Rotten oranges, by LeetCode

This is apparently a very popular coding interview question: Rotting Oranges - LeetCode

You are given an m x n grid where each cell can have one of three values:

• 0 representing an empty cell,
• 1 representing a fresh orange, or
• 2 representing a rotten orange.

Every minute, any fresh orange that is 4-directionally adjacent to a rotten orange becomes rotten.

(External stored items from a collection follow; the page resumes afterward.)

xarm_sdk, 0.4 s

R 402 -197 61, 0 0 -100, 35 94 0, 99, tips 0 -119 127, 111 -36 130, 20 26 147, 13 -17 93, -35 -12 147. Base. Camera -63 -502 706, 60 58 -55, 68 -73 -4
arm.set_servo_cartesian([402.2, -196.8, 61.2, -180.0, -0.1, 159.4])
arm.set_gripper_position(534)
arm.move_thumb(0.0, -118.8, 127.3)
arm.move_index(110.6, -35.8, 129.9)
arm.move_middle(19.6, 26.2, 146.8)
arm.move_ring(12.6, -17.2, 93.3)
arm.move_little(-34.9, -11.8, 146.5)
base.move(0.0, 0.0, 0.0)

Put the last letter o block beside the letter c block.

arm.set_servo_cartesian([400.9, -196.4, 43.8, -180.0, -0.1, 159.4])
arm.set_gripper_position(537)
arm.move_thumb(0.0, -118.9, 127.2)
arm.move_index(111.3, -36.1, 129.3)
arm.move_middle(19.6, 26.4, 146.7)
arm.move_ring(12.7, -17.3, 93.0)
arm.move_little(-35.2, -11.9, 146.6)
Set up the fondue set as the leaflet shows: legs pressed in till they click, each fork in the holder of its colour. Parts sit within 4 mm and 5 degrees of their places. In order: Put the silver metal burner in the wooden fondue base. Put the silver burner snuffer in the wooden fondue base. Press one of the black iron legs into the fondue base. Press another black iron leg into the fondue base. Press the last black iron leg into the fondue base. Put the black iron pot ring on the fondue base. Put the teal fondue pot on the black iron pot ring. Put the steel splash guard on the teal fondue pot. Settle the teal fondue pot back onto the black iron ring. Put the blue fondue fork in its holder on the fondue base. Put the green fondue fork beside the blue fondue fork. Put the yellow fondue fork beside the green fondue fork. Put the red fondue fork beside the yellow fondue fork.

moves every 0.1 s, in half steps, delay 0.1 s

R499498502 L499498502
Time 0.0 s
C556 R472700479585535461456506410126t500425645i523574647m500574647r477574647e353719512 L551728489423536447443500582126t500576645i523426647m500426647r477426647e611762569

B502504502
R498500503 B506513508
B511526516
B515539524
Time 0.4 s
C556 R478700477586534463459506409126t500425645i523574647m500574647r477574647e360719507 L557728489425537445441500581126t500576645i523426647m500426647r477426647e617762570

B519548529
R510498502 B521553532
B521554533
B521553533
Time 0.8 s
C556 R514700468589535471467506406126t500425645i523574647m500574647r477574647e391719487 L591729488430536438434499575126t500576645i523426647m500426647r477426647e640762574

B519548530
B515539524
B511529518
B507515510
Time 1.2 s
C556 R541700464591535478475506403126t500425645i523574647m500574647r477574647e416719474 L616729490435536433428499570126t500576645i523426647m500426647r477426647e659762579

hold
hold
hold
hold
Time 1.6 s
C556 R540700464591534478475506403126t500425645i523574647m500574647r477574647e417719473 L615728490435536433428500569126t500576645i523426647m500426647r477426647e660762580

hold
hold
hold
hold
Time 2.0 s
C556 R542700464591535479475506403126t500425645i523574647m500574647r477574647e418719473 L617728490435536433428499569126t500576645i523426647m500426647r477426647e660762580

Return the minimum number of minutes that must elapse until no cell has a fresh orange. If this is impossible, return -1.

 

Example 1:

Input: grid = [[2,1,1],[1,1,0],[0,1,1]]
Output: 4

Example 2:

Input: grid = [[2,1,1],[0,1,1],[1,0,1]]
Output: -1
Explanation: The orange in the bottom left corner (row 2, column 0) is never rotten, because rotting only happens 4-directionally.

Example 3:

Input: grid = [[0,2]]
Output: 0
Explanation: Since there are already no fresh oranges at minute 0, the answer is just 0.

 

Constraints:

• m == grid.length
• n == grid[i].length
• 1 <= m, n <= 10
• grid[i][j] is 0, 1, or 2.

Accepted

186,480

Submissions

376,397

My approach here is not the fastest, but works. Have a hash table with all the tags that you'll use to identify a rotten orange, starting with 2. In each round, set the good oranges to bad as per the description. This takes N^2 (assuming M=N). Then add the new tag to the hash table. The point of the tagging system is to avoid cascading effects in the same round. The outer loop will be at most N^2. So this turns out to be N^4 with N = 10, or 10K. Small numbers, but I'm sure there is a better, faster implementation. Code is below, stay safe everyone, stay healthy! ACC.

public int OrangesRotting(int[][] grid)
{
    Hashtable rotten = new Hashtable();
    rotten.Add(2, true);

    int nextRotten = 3;
    int minute = 0;
    bool done = false;
    while (!done)
    {
        done = true;
        for (int r = 0; r < grid.Length; r++)
        {
            for (int c = 0; c < grid[r].Length; c++)
            {
                if (grid[r][c] == 1)
                {
                    if ((r - 1 >= 0 && rotten.ContainsKey(grid[r - 1][c])) ||
                        (r + 1 < grid.Length && rotten.ContainsKey(grid[r + 1][c])) ||
                        (c - 1 >= 0 && rotten.ContainsKey(grid[r][c - 1])) ||
                        (c + 1 < grid[r].Length && rotten.ContainsKey(grid[r][c + 1])))
                    {
                        grid[r][c] = nextRotten;
                        done = false;
                    }
                }
            }
        }
        if (!done)
        {
            rotten.Add(nextRotten, true);
            nextRotten++;
            minute++;
        }
    }

    for (int r = 0; r < grid.Length; r++)
    {
        for (int c = 0; c < grid[r].Length; c++)
        {
            if (grid[r][c] == 1)
            {
                return -1;
            }
        }
    }

    return minute;
}